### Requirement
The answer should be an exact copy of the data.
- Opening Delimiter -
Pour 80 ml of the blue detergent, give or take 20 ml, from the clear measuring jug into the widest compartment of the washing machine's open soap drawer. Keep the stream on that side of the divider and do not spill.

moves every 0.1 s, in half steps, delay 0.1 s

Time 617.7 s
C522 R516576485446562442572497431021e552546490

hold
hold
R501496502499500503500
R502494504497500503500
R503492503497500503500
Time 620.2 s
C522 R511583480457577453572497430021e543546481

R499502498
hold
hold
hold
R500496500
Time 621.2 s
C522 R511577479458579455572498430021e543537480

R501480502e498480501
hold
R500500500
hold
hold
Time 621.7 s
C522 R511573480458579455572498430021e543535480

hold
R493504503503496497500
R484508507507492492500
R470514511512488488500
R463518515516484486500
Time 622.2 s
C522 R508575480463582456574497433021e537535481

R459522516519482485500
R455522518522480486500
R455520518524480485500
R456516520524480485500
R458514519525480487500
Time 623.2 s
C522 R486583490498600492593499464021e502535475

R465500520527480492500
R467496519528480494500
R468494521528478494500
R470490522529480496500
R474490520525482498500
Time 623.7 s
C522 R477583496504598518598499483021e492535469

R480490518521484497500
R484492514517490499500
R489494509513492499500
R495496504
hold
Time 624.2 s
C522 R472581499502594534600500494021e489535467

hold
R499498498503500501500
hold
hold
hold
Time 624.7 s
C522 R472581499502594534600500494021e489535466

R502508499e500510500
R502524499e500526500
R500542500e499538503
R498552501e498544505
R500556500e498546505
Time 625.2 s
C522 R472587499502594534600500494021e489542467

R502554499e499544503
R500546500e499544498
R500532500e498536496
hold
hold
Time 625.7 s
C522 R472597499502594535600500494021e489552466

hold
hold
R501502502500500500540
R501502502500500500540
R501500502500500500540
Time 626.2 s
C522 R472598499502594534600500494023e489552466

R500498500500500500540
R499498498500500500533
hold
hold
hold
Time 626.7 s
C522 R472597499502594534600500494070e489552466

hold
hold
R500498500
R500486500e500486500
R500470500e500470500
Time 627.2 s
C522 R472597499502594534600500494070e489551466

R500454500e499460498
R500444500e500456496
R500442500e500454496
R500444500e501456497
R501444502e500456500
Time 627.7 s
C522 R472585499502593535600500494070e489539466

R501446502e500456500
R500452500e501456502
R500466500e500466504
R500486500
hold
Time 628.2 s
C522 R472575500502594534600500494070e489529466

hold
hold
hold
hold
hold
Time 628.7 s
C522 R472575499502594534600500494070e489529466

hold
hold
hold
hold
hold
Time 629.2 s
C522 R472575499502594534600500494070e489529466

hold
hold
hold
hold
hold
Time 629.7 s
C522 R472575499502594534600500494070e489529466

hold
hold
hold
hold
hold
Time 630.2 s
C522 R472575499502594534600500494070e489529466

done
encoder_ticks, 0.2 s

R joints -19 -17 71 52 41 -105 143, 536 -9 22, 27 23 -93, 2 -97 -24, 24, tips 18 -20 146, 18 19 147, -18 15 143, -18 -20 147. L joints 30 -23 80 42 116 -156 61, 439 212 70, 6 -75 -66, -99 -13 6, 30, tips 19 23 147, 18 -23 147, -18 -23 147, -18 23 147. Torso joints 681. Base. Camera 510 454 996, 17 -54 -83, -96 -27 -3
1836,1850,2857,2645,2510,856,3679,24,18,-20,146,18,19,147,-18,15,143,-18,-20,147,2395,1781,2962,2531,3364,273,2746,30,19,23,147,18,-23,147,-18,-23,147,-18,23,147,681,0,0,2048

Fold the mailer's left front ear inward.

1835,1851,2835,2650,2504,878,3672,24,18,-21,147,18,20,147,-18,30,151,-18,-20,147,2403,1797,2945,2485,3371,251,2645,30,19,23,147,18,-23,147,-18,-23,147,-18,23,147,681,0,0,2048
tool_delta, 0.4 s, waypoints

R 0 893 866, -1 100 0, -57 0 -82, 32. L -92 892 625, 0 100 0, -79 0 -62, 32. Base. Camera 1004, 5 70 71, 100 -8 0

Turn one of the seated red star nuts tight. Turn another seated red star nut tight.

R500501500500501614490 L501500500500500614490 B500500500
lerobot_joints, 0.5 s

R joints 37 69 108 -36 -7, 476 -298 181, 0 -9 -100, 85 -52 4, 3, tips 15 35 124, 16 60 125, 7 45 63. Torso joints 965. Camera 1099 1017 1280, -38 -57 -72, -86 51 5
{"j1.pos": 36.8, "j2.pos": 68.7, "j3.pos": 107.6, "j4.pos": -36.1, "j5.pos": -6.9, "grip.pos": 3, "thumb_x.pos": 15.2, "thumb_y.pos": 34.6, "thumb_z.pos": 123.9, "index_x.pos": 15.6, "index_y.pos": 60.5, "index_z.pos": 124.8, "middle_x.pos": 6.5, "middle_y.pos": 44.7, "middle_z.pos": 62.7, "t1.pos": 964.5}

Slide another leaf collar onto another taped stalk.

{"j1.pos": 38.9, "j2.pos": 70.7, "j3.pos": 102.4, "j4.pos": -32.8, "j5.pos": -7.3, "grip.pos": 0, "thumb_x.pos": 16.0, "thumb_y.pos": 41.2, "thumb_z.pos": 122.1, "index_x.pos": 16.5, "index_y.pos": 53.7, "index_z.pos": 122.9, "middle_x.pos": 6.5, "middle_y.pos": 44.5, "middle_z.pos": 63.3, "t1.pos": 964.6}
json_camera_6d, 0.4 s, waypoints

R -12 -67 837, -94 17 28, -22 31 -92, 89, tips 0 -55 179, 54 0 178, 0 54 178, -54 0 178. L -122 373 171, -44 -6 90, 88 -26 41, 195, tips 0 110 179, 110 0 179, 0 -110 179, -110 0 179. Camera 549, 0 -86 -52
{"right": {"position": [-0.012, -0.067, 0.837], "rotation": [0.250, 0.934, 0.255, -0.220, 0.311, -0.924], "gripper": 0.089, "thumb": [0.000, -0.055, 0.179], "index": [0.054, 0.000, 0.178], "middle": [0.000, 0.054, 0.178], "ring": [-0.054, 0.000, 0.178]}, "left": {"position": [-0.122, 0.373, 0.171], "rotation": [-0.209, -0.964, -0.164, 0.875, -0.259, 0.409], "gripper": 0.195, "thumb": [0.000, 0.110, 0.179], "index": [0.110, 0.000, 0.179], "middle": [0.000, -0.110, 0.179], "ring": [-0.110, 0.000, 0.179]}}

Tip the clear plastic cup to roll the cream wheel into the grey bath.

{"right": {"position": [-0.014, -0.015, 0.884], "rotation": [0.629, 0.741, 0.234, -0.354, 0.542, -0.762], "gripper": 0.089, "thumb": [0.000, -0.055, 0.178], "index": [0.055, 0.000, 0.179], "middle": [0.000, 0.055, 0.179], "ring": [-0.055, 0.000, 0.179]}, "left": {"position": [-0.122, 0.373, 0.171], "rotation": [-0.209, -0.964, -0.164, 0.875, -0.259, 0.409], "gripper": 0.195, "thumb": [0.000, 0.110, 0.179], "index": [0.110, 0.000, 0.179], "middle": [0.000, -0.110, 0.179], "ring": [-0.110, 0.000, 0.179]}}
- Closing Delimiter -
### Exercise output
Pour 80 ml of the blue detergent, give or take 20 ml, from the clear measuring jug into the widest compartment of the washing machine's open soap drawer. Keep the stream on that side of the divider and do not spill.

moves every 0.1 s, in half steps, delay 0.1 s

Time 617.7 s
C522 R516576485446562442572497431021e552546490

hold
hold
R501496502499500503500
R502494504497500503500
R503492503497500503500
Time 620.2 s
C522 R511583480457577453572497430021e543546481

R499502498
hold
hold
hold
R500496500
Time 621.2 s
C522 R511577479458579455572498430021e543537480

R501480502e498480501
hold
R500500500
hold
hold
Time 621.7 s
C522 R511573480458579455572498430021e543535480

hold
R493504503503496497500
R484508507507492492500
R470514511512488488500
R463518515516484486500
Time 622.2 s
C522 R508575480463582456574497433021e537535481

R459522516519482485500
R455522518522480486500
R455520518524480485500
R456516520524480485500
R458514519525480487500
Time 623.2 s
C522 R486583490498600492593499464021e502535475

R465500520527480492500
R467496519528480494500
R468494521528478494500
R470490522529480496500
R474490520525482498500
Time 623.7 s
C522 R477583496504598518598499483021e492535469

R480490518521484497500
R484492514517490499500
R489494509513492499500
R495496504
hold
Time 624.2 s
C522 R472581499502594534600500494021e489535467

hold
R499498498503500501500
hold
hold
hold
Time 624.7 s
C522 R472581499502594534600500494021e489535466

R502508499e500510500
R502524499e500526500
R500542500e499538503
R498552501e498544505
R500556500e498546505
Time 625.2 s
C522 R472587499502594534600500494021e489542467

R502554499e499544503
R500546500e499544498
R500532500e498536496
hold
hold
Time 625.7 s
C522 R472597499502594535600500494021e489552466

hold
hold
R501502502500500500540
R501502502500500500540
R501500502500500500540
Time 626.2 s
C522 R472598499502594534600500494023e489552466

R500498500500500500540
R499498498500500500533
hold
hold
hold
Time 626.7 s
C522 R472597499502594534600500494070e489552466

hold
hold
R500498500
R500486500e500486500
R500470500e500470500
Time 627.2 s
C522 R472597499502594534600500494070e489551466

R500454500e499460498
R500444500e500456496
R500442500e500454496
R500444500e501456497
R501444502e500456500
Time 627.7 s
C522 R472585499502593535600500494070e489539466

R501446502e500456500
R500452500e501456502
R500466500e500466504
R500486500
hold
Time 628.2 s
C522 R472575500502594534600500494070e489529466

hold
hold
hold
hold
hold
Time 628.7 s
C522 R472575499502594534600500494070e489529466

hold
hold
hold
hold
hold
Time 629.2 s
C522 R472575499502594534600500494070e489529466

hold
hold
hold
hold
hold
Time 629.7 s
C522 R472575499502594534600500494070e489529466

hold
hold
hold
hold
hold
Time 630.2 s
C522 R472575499502594534600500494070e489529466

done
encoder_ticks, 0.2 s

R joints -19 -17 71 52 41 -105 143, 536 -9 22, 27 23 -93, 2 -97 -24, 24, tips 18 -20 146, 18 19 147, -18 15 143, -18 -20 147. L joints 30 -23 80 42 116 -156 61, 439 212 70, 6 -75 -66, -99 -13 6, 30, tips 19 23 147, 18 -23 147, -18 -23 147, -18 23 147. Torso joints 681. Base. Camera 510 454 996, 17 -54 -83, -96 -27 -3
1836,1850,2857,2645,2510,856,3679,24,18,-20,146,18,19,147,-18,15,143,-18,-20,147,2395,1781,2962,2531,3364,273,2746,30,19,23,147,18,-23,147,-18,-23,147,-18,23,147,681,0,0,2048

Fold the mailer's left front ear inward.

1835,1851,2835,2650,2504,878,3672,24,18,-21,147,18,20,147,-18,30,151,-18,-20,147,2403,1797,2945,2485,3371,251,2645,30,19,23,147,18,-23,147,-18,-23,147,-18,23,147,681,0,0,2048
tool_delta, 0.4 s, waypoints

R 0 893 866, -1 100 0, -57 0 -82, 32. L -92 892 625, 0 100 0, -79 0 -62, 32. Base. Camera 1004, 5 70 71, 100 -8 0

Turn one of the seated red star nuts tight. Turn another seated red star nut tight.

R500501500500501614490 L501500500500500614490 B500500500
lerobot_joints, 0.5 s

R joints 37 69 108 -36 -7, 476 -298 181, 0 -9 -100, 85 -52 4, 3, tips 15 35 124, 16 60 125, 7 45 63. Torso joints 965. Camera 1099 1017 1280, -38 -57 -72, -86 51 5
{"j1.pos": 36.8, "j2.pos": 68.7, "j3.pos": 107.6, "j4.pos": -36.1, "j5.pos": -6.9, "grip.pos": 3, "thumb_x.pos": 15.2, "thumb_y.pos": 34.6, "thumb_z.pos": 123.9, "index_x.pos": 15.6, "index_y.pos": 60.5, "index_z.pos": 124.8, "middle_x.pos": 6.5, "middle_y.pos": 44.7, "middle_z.pos": 62.7, "t1.pos": 964.5}

Slide another leaf collar onto another taped stalk.

{"j1.pos": 38.9, "j2.pos": 70.7, "j3.pos": 102.4, "j4.pos": -32.8, "j5.pos": -7.3, "grip.pos": 0, "thumb_x.pos": 16.0, "thumb_y.pos": 41.2, "thumb_z.pos": 122.1, "index_x.pos": 16.5, "index_y.pos": 53.7, "index_z.pos": 122.9, "middle_x.pos": 6.5, "middle_y.pos": 44.5, "middle_z.pos": 63.3, "t1.pos": 964.6}
json_camera_6d, 0.4 s, waypoints

R -12 -67 837, -94 17 28, -22 31 -92, 89, tips 0 -55 179, 54 0 178, 0 54 178, -54 0 178. L -122 373 171, -44 -6 90, 88 -26 41, 195, tips 0 110 179, 110 0 179, 0 -110 179, -110 0 179. Camera 549, 0 -86 -52
{"right": {"position": [-0.012, -0.067, 0.837], "rotation": [0.250, 0.934, 0.255, -0.220, 0.311, -0.924], "gripper": 0.089, "thumb": [0.000, -0.055, 0.179], "index": [0.054, 0.000, 0.178], "middle": [0.000, 0.054, 0.178], "ring": [-0.054, 0.000, 0.178]}, "left": {"position": [-0.122, 0.373, 0.171], "rotation": [-0.209, -0.964, -0.164, 0.875, -0.259, 0.409], "gripper": 0.195, "thumb": [0.000, 0.110, 0.179], "index": [0.110, 0.000, 0.179], "middle": [0.000, -0.110, 0.179], "ring": [-0.110, 0.000, 0.179]}}

Tip the clear plastic cup to roll the cream wheel into the grey bath.

{"right": {"position": [-0.014, -0.015, 0.884], "rotation": [0.629, 0.741, 0.234, -0.354, 0.542, -0.762], "gripper": 0.089, "thumb": [0.000, -0.055, 0.178], "index": [0.055, 0.000, 0.179], "middle": [0.000, 0.055, 0.179], "ring": [-0.055, 0.000, 0.179]}, "left": {"position": [-0.122, 0.373, 0.171], "rotation": [-0.209, -0.964, -0.164, 0.875, -0.259, 0.409], "gripper": 0.195, "thumb": [0.000, 0.110, 0.179], "index": [0.110, 0.000, 0.179], "middle": [0.000, -0.110, 0.179], "ring": [-0.110, 0.000, 0.179]}}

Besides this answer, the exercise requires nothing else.